17th IEEE International Conference on Machine Learning and Applications
IEEE’s ICMLA 2018 (International Conference on Machine Learning and Applications) held December 17-20, in Orlando FL, aimed to bring together researchers and practitioners to present their latest achievements and innovations in the area of machine learning (ML). The Conference provided an international forum for the dissemination of original research in ML, with emphasis on applications as well as novel algorithms and systems. Following the success of previous ICMLA conferences, the Conference aimed to attract researchers and application developers from a wide range of ML related areas as the recent emergence of Big Data processing brings an urgent need for machine learning to address these new challenges. The Conference covered both machine learning theoretical research and its applications. Contributions describing machine learning techniques applied to real-world problems and interdisciplinary research involving machine learning, in fields like medicine, biology, industry, manufacturing, security, education, virtual environments, games, were especially encouraged.

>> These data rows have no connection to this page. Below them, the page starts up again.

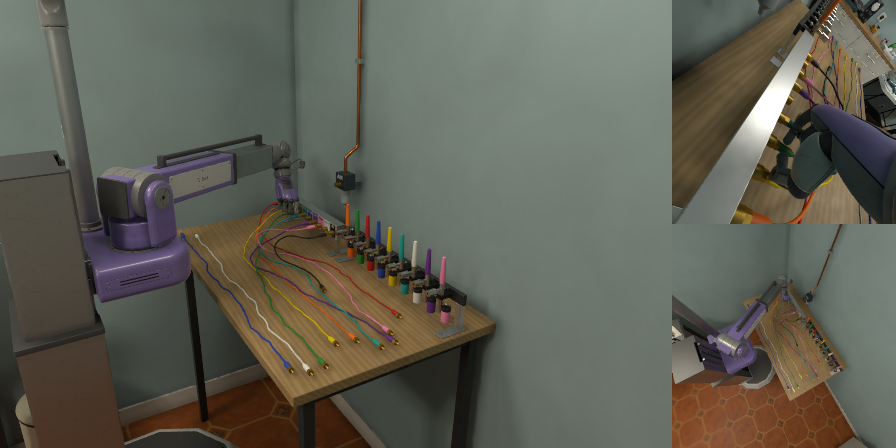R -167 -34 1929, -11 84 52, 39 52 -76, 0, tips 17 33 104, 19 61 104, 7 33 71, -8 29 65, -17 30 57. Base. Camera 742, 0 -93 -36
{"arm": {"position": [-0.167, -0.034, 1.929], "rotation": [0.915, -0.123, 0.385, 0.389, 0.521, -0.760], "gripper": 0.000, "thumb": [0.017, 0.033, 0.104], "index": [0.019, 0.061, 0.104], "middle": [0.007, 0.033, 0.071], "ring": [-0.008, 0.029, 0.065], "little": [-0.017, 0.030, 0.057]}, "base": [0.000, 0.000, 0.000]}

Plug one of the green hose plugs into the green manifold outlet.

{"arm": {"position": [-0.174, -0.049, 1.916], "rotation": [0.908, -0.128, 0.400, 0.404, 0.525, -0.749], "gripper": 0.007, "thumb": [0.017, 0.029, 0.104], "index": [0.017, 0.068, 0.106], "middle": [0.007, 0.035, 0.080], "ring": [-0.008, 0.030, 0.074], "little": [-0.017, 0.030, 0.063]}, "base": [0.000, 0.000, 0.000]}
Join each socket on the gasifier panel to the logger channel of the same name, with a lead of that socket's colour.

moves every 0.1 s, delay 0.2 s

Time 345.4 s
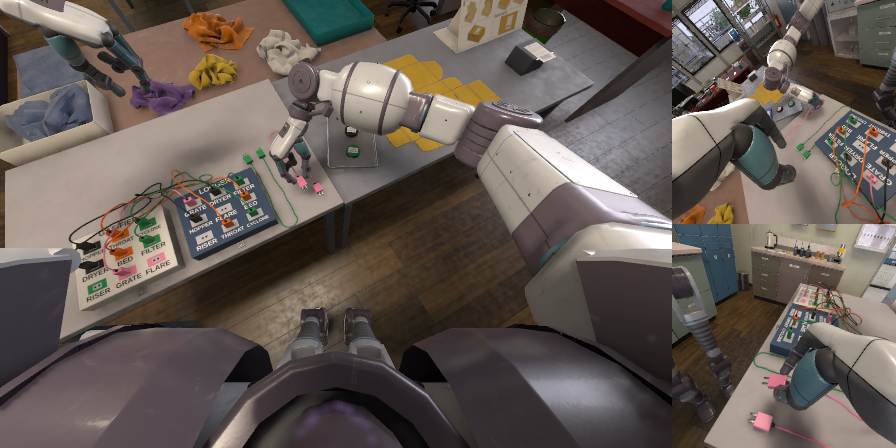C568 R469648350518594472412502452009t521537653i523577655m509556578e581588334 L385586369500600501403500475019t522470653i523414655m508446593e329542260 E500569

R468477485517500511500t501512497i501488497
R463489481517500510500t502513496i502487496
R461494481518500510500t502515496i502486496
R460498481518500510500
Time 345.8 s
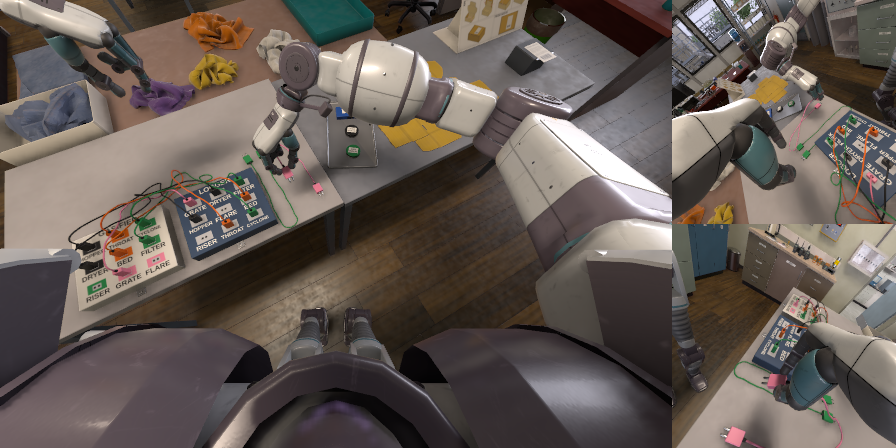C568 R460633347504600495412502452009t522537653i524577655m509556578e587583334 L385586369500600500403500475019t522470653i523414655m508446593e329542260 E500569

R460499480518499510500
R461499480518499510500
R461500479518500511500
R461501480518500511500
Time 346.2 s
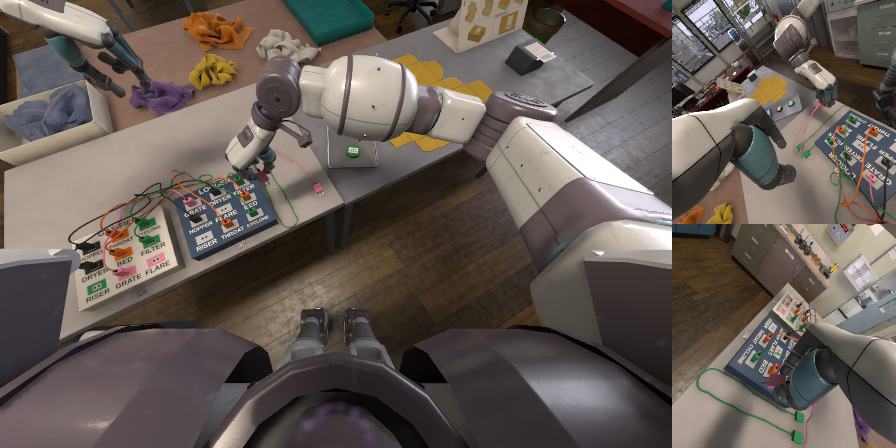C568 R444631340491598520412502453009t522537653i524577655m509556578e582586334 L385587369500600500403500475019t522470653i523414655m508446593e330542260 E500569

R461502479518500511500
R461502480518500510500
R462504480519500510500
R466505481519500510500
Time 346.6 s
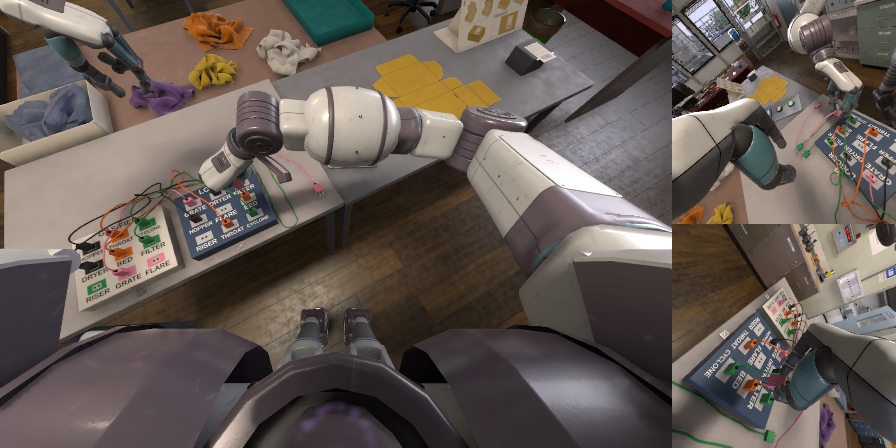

Participants included CCS’s Big Data Analytics and Data Mining Program Director Mitsu Ogihara and Postdoctoral Associate Gang Ren, who attended the Conference and presented their paper (#585) as part of Special Session: Machine Learning Algorithms, Systems, and Applications (Short Papers): “The Semantic Shapes of Popular Music Lyrics: Graph-Based Representation, Analysis, and Interpretation of Popular Music Lyrics in Semantic Natural Language Embedding Space” (authors: Mitsunori Ogihara, Daniel Galarraga, Gang Ren, and Tiago Tavares).

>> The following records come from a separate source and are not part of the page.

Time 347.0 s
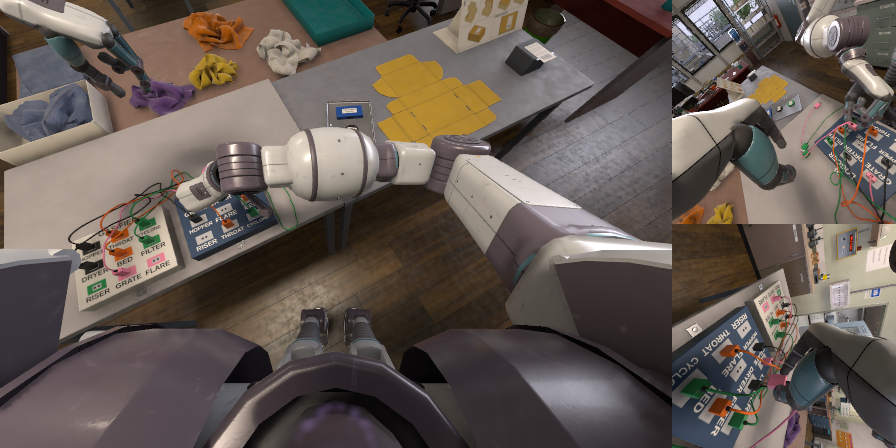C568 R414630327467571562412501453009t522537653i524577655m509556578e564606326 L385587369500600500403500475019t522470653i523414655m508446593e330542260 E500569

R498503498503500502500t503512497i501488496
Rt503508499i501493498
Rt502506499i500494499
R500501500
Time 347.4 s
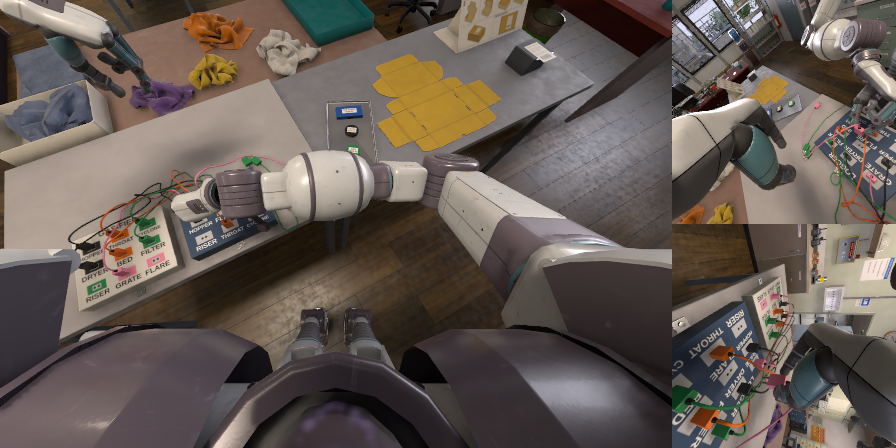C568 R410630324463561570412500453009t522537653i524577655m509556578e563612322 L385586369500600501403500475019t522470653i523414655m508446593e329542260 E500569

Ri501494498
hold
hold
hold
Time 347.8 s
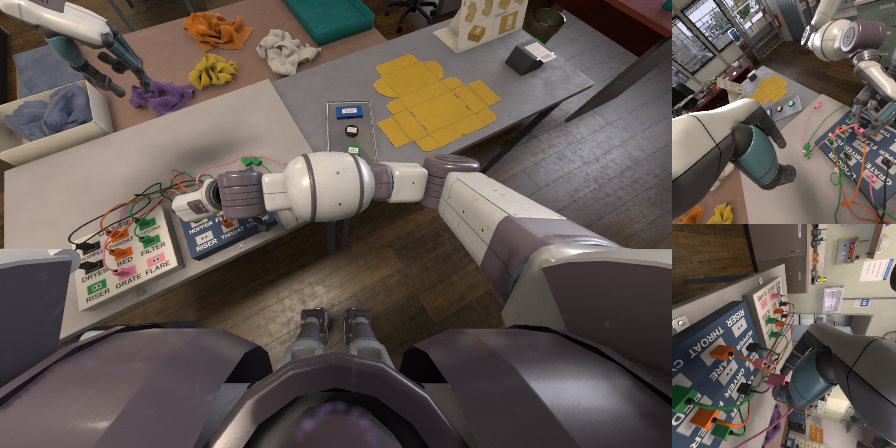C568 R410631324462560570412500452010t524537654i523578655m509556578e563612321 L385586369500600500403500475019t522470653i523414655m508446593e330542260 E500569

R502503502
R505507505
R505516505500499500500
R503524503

M. Ogihara, D. Galarraga, G. Ren and T. Tavares, The Semantic Shapes of Popular Music Lyrics: Graph-Based Representation, Analysis, and Interpretation of Popular Music Lyrics in Semantic Natural Language Embedding Space, 2018 17th IEEE International Conference on Machine Learning and Applications (ICMLA), Orlando, FL, 2018, pp. 1249-1254, doi: 10.1109/ICMLA.2018.00203.